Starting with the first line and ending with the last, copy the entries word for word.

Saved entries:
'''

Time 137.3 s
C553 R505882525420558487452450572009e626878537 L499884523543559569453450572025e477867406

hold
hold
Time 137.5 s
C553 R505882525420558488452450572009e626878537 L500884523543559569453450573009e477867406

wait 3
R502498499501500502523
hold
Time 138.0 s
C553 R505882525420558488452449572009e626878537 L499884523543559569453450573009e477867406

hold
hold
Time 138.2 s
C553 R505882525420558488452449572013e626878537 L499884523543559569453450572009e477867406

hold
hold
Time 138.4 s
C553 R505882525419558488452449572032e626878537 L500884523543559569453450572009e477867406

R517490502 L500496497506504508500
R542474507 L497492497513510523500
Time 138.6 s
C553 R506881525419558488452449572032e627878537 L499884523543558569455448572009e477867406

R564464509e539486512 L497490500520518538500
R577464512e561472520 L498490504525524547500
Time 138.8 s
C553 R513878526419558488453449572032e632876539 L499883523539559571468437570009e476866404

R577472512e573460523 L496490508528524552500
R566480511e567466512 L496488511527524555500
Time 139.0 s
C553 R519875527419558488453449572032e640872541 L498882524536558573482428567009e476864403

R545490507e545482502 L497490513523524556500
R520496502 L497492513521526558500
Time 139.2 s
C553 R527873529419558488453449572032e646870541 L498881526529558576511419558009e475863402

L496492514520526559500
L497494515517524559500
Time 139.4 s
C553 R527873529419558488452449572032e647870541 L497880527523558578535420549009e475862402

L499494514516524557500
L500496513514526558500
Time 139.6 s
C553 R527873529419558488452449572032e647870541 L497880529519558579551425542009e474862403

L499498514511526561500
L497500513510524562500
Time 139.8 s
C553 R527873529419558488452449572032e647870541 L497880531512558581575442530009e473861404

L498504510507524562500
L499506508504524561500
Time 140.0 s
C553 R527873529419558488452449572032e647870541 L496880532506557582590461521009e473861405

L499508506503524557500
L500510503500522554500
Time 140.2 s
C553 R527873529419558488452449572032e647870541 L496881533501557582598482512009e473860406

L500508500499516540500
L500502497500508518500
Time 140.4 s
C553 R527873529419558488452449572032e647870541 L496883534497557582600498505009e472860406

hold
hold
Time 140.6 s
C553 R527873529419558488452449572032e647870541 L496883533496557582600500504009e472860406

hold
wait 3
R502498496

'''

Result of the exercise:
Time 137.3 s
C553 R505882525420558487452450572009e626878537 L499884523543559569453450572025e477867406

hold
hold
Time 137.5 s
C553 R505882525420558488452450572009e626878537 L500884523543559569453450573009e477867406

wait 3
R502498499501500502523
hold
Time 138.0 s
C553 R505882525420558488452449572009e626878537 L499884523543559569453450573009e477867406

hold
hold
Time 138.2 s
C553 R505882525420558488452449572013e626878537 L499884523543559569453450572009e477867406

hold
hold
Time 138.4 s
C553 R505882525419558488452449572032e626878537 L500884523543559569453450572009e477867406

R517490502 L500496497506504508500
R542474507 L497492497513510523500
Time 138.6 s
C553 R506881525419558488452449572032e627878537 L499884523543558569455448572009e477867406

R564464509e539486512 L497490500520518538500
R577464512e561472520 L498490504525524547500
Time 138.8 s
C553 R513878526419558488453449572032e632876539 L499883523539559571468437570009e476866404

R577472512e573460523 L496490508528524552500
R566480511e567466512 L496488511527524555500
Time 139.0 s
C553 R519875527419558488453449572032e640872541 L498882524536558573482428567009e476864403

R545490507e545482502 L497490513523524556500
R520496502 L497492513521526558500
Time 139.2 s
C553 R527873529419558488453449572032e646870541 L498881526529558576511419558009e475863402

L496492514520526559500
L497494515517524559500
Time 139.4 s
C553 R527873529419558488452449572032e647870541 L497880527523558578535420549009e475862402

L499494514516524557500
L500496513514526558500
Time 139.6 s
C553 R527873529419558488452449572032e647870541 L497880529519558579551425542009e474862403

L499498514511526561500
L497500513510524562500
Time 139.8 s
C553 R527873529419558488452449572032e647870541 L497880531512558581575442530009e473861404

L498504510507524562500
L499506508504524561500
Time 140.0 s
C553 R527873529419558488452449572032e647870541 L496880532506557582590461521009e473861405

L499508506503524557500
L500510503500522554500
Time 140.2 s
C553 R527873529419558488452449572032e647870541 L496881533501557582598482512009e473860406

L500508500499516540500
L500502497500508518500
Time 140.4 s
C553 R527873529419558488452449572032e647870541 L496883534497557582600498505009e472860406

hold
hold
Time 140.6 s
C553 R527873529419558488452449572032e647870541 L496883533496557582600500504009e472860406

hold
wait 3
R502498496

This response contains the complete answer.